Compte tenu de ce point de vue, j'estime les probabilités pour la fin d'année à 25% pour une hausse de taux, 25% pour une baisse de taux et 50% pour une stabilité. La Fed fait une pause et n'est biaisée d'aucune façon en ce moment.

Nous ne nous attendons pas à une reprise de la croissance US
qui justifierait une hausse des taux, mais c'est tout à fait possible.

Le marché a toutefois établi un scénario beaucoup plus négatif. À l'heure actuelle, les prix à terme des Fed Fund ont presque 70% de chances d'être abaissés d'ici la fin de l'année. C'est beaucoup trop pessimiste compte tenu de la trajectoire lente mais régulière de l'économie américaine. Ces mêmes contrats à terme se fixent à 0% de probabilité d'une hausse des taux d'intérêt d'ici la fin de l'année. Nous convenons qu'une hausse est peu probable (25%, voir ci-dessus), mais ce n'est pas 0%. Nous ne nous attendons pas à une reprise de la croissance américaine qui justifierait une hausse des taux, mais c'est tout à fait possible.

Le fait que l'inflation continue d'être inférieure à la cible de 2% de la Fed lui donne une grande marge de manœuvre pour laisser les taux inchangés. Toutefois, elle exercerait davantage de pression récessionniste ou une crainte déflationniste pour justifier une baisse des taux.

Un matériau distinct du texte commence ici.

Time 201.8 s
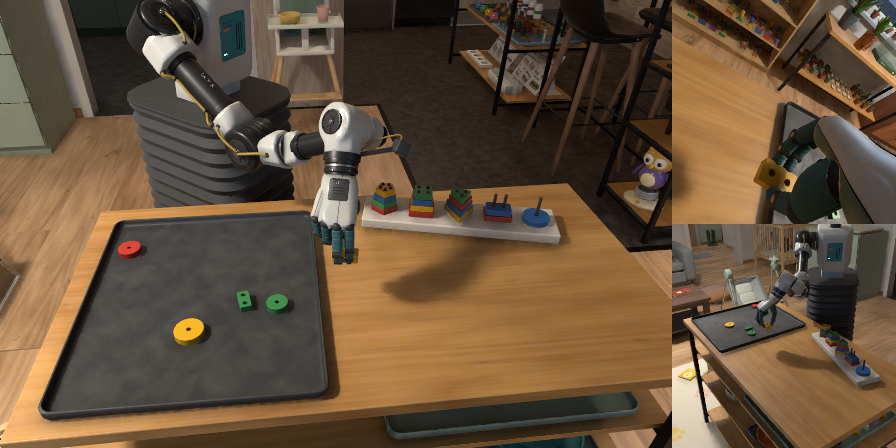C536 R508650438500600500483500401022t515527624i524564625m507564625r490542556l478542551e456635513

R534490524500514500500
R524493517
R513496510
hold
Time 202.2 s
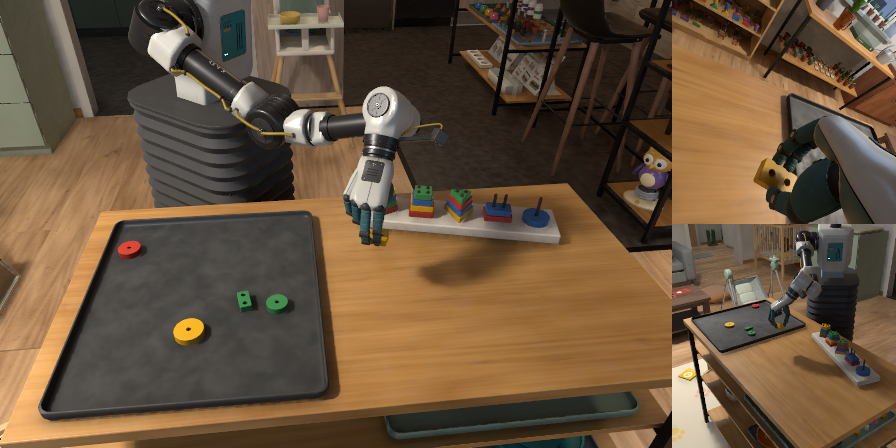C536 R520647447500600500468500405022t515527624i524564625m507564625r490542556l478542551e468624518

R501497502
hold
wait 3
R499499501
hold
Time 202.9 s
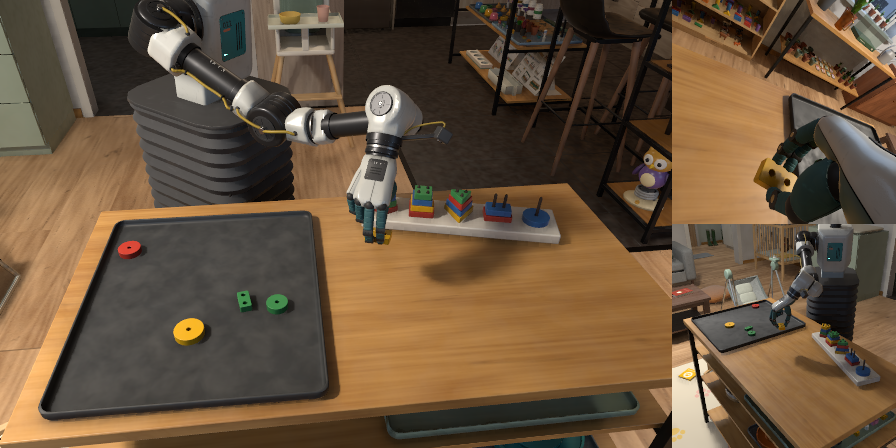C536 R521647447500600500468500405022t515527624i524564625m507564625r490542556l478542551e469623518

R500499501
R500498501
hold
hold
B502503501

Le harcèlement de la Fed par Trump a peu d'impact concret. Il reste largement indépendant malgré sa capacité à nommer 2 nouveaux membres du comité pour combler les postes vacants.

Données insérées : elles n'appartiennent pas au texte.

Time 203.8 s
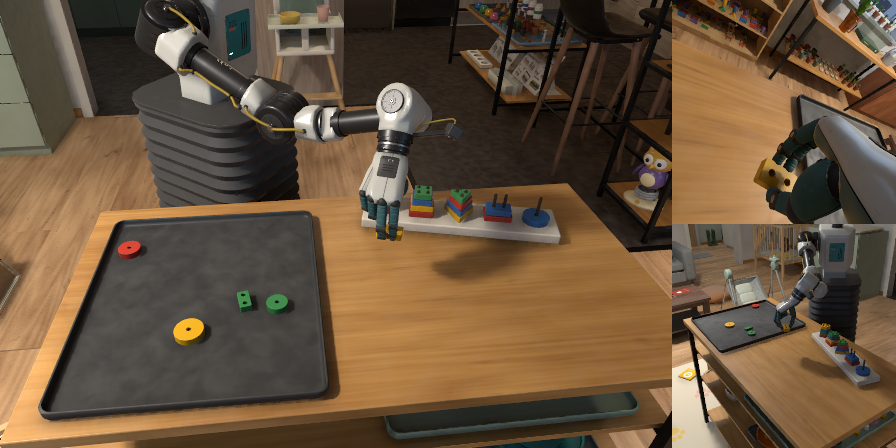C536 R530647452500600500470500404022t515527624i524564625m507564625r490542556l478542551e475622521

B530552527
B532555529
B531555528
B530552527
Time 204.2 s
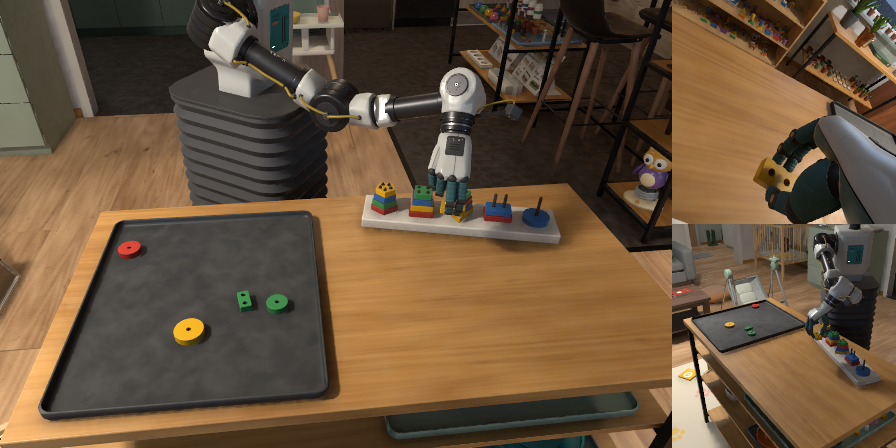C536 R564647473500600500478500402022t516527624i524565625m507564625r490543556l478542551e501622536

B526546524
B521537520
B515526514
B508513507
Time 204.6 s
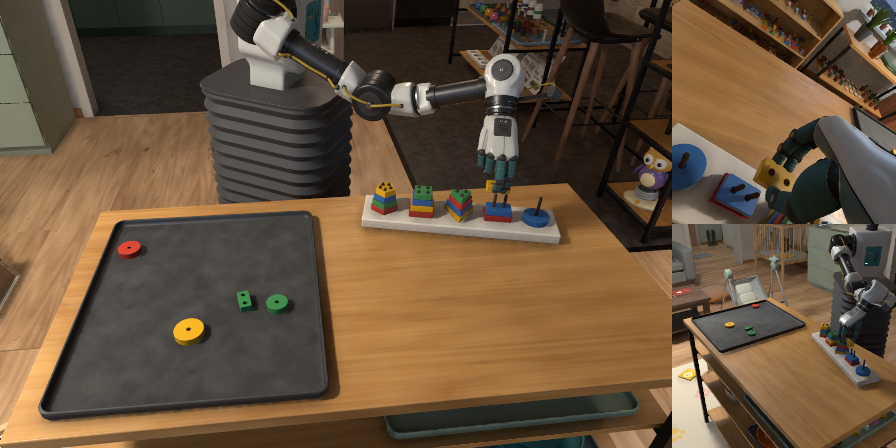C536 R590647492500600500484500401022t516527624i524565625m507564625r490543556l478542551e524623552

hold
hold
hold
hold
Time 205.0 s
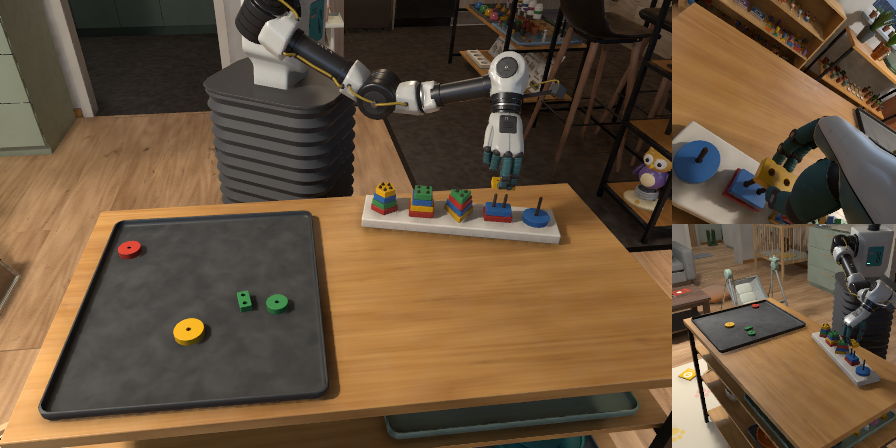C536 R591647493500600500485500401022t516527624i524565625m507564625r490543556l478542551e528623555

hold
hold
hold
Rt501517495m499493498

La pause de la Fed est, d'une manière générale, favorable aux actions des marchés émergents. A moins que l'Europe ne s'affaiblisse plus sévèrement, nous nous attendons à ce que le dollar américain se maintienne dans une fourchette. Les marchés émergents pourraient même résister à une appréciation progressive du billet vert.

Avec la Fed en attente, les valeurs relatives à court terme du marché mondial des obligations souveraines changent beaucoup. L'inflation est en deçà des objectifs sur la plupart des marchés développés. Les autres grandes banques centrales (BoE, BCE, BNS et BOJ) sont toutes en attente pour le moment.